The formula for calculating a t-value makes sure a t-value becomes larger (and is thus more likely to produce a significant p-value) as…

  1. …the observed difference between samples becomes larger
  2. …the estimated standard deviations of the samples become larger
  3. …the expected difference between samples becomes smaller
  4. all of the above

The assumptions of a t-test

A t-test will give trustworthy results if the underlying assumptions are met:

Week 8
  • The two populations that are compared should follow a normal distribution
  • The two samples should be taken independently (e.g. not clustered)
  • The variances of the two samples can be unequal (set 'var.equal' argument to 'FALSE', which is the default)

But how can we test for normality of the data?

  • Using a test (e.g. the Shapiro-Wilk test: shapiro.test())
  • Looking at the so-called 'qqplot' using the function qqnorm(): do the points sit on a straight line?
  • Looking at the histogram of the variable: does it look bell-shaped?

Example: Are the marks of the mid-semester test normally distributed?

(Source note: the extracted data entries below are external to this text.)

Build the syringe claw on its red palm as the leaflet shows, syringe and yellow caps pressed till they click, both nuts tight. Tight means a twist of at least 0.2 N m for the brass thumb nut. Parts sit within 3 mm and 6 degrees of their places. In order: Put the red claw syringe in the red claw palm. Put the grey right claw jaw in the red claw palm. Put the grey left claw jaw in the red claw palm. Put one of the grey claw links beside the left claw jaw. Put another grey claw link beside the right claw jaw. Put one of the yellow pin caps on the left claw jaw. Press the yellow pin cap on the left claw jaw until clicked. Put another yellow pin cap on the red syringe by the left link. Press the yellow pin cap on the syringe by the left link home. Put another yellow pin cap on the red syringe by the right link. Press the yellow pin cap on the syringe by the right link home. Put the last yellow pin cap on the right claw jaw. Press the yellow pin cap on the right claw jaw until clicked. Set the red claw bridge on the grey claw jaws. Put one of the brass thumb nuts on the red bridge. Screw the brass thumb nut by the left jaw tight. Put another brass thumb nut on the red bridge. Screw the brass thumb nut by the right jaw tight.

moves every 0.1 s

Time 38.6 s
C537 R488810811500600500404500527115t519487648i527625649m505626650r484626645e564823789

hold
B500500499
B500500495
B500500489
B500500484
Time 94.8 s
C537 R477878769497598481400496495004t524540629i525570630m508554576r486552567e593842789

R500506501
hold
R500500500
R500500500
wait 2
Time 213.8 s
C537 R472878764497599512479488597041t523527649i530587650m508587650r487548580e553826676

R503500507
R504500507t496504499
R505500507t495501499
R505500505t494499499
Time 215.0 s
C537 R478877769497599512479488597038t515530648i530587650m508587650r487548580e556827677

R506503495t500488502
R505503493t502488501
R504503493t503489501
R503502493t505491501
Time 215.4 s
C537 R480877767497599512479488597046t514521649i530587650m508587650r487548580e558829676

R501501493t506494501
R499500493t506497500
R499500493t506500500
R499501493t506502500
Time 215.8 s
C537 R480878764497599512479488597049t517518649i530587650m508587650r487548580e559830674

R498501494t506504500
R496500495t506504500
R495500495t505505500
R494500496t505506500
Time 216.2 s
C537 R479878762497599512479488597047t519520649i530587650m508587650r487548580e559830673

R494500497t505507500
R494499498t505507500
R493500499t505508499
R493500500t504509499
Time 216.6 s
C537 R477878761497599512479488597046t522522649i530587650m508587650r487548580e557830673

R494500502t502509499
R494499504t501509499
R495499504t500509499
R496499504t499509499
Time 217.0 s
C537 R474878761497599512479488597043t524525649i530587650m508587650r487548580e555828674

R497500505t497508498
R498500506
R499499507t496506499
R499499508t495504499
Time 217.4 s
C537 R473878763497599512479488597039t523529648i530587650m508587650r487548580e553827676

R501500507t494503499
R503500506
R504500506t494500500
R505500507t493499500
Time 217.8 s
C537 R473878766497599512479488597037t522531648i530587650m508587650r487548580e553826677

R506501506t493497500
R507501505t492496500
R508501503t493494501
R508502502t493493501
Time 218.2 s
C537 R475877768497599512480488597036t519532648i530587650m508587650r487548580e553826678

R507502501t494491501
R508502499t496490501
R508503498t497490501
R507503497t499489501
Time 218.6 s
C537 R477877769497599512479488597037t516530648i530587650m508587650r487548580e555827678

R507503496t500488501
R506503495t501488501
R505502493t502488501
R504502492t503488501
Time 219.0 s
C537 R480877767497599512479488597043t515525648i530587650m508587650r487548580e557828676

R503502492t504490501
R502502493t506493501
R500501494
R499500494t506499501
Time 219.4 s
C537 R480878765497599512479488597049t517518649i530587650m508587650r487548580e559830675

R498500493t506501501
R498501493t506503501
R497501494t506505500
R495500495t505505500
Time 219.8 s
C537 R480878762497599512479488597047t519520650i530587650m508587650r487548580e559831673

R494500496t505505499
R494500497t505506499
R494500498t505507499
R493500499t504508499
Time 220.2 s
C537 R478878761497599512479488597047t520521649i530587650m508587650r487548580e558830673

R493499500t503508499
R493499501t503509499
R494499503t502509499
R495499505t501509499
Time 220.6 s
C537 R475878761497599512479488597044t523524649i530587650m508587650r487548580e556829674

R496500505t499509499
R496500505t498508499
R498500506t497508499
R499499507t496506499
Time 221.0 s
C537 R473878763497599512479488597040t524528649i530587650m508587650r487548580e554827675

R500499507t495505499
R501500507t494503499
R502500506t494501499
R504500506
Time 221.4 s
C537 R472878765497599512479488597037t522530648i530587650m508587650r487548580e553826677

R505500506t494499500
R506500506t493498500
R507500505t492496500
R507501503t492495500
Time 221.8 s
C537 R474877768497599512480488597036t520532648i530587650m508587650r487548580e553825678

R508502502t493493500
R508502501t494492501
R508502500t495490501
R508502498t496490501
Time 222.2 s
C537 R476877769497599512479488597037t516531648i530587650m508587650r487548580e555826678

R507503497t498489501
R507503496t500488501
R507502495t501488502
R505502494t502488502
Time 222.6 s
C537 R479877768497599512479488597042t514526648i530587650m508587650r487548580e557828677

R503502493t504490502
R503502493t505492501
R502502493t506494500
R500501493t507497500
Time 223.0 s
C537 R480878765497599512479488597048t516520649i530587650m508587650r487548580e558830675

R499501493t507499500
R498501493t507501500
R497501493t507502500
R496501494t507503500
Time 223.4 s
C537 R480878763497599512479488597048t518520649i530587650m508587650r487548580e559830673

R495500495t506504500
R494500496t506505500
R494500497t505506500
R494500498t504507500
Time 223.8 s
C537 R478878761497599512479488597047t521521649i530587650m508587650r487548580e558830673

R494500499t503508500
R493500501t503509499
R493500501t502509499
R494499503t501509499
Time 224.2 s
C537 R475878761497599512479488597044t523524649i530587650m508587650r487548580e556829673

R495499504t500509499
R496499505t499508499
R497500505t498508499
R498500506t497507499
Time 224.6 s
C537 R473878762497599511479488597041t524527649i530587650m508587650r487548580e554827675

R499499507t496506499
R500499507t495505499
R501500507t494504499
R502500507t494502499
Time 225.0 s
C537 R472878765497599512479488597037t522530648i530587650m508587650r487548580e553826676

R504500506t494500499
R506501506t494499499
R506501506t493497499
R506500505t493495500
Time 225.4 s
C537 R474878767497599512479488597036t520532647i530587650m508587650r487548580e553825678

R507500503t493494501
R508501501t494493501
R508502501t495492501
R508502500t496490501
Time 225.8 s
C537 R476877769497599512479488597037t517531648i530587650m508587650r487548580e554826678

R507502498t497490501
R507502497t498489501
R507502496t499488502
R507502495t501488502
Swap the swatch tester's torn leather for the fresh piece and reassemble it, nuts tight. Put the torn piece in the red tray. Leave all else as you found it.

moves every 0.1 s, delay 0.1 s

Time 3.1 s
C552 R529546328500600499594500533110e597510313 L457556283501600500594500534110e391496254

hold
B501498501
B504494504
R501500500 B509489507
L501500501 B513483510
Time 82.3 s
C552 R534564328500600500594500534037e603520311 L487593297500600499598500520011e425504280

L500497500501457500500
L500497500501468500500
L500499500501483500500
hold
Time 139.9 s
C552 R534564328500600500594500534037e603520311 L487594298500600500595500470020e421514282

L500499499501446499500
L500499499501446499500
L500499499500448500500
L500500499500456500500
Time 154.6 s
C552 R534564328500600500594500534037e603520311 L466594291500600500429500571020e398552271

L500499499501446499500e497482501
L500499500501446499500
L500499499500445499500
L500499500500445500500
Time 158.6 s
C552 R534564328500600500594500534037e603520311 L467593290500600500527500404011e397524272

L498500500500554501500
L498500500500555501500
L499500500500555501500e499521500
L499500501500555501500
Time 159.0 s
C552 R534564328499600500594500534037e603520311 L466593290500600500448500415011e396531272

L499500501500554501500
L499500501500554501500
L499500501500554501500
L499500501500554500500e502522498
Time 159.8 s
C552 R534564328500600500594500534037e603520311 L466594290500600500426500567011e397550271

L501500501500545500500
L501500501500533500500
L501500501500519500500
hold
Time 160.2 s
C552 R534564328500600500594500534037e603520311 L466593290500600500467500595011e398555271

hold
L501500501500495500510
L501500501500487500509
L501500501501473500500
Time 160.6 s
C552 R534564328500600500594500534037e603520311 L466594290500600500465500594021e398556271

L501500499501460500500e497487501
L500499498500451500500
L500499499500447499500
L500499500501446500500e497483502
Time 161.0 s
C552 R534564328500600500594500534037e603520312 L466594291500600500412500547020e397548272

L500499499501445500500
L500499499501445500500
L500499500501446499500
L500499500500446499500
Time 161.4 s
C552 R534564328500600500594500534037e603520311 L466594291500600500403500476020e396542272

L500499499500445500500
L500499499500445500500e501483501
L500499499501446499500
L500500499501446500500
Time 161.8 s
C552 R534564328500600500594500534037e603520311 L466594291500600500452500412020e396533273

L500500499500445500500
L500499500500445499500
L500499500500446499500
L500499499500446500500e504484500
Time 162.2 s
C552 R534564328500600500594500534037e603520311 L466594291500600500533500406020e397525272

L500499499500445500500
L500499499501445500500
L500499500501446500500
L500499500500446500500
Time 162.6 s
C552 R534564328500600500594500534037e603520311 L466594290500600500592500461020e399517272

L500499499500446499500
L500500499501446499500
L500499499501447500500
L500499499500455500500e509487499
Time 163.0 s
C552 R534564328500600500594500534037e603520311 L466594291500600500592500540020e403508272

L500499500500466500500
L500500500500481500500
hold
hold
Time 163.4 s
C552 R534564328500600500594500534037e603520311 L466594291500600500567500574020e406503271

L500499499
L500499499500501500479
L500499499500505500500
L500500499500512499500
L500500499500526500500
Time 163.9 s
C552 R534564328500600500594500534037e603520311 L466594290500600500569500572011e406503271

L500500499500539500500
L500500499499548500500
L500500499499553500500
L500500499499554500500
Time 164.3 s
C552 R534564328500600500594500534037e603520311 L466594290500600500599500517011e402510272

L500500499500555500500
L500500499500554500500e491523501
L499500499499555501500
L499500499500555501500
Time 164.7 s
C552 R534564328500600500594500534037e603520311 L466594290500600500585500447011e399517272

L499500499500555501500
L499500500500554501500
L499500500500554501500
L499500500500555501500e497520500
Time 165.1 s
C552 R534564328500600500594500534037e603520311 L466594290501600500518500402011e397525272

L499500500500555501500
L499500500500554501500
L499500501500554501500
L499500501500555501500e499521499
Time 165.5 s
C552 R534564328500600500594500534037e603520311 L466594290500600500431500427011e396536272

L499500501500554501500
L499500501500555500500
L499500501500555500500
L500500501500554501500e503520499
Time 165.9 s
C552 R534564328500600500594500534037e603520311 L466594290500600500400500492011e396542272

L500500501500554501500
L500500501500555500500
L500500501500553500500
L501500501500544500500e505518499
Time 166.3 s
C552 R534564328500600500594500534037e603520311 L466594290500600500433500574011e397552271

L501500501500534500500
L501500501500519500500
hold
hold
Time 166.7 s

Using the Shapiro-Wilk test

Week 8

The null hypothesis of the Shapiro-Wilk test is: 'The data are not significantly different from a normal distribution'

shapiro.test(ms$marks) # your midsemester test marks
    Shapiro-Wilk normality test

data:  ms$marks
W = 0.93872, p-value = 2.396e-07

What do we conclude?

Looking at the qq-plot

Week 8

The quantile-quantile plot (qq-plot) plots the theoretical quantiles (of a perfect normal distribution) against the quantiles of the distribution in question. Here is a simple example:

x <- c(1, 7, 8, 9, 9, 9, 10, 10, 10)
theoretical_quantiles <- qnorm(p = c(.06, .17, .28, .39, .5, .61, .72, .83, .94))
plot(theoretical_quantiles, x)

In other words: the qq-plot is nothing but a calibration curve! If the distribution of \(x\) is approximately normal, the dots sit on a straight line! Use qqnorm() and qqline() to create this plot.

Looking at the qq-plot

Week 8

qq-plot for the midsemester test results using the built-in qqnorm function:

qqnorm(ms$marks, main = NA)
qqline(ms$marks) # adds line where quantiles should match

- What do we conclude? The interpretation of a qq-plot needs experience, dots systematically deviating from the line indicate that your sample is not normally distributed. Question: can percentages be normally distributed?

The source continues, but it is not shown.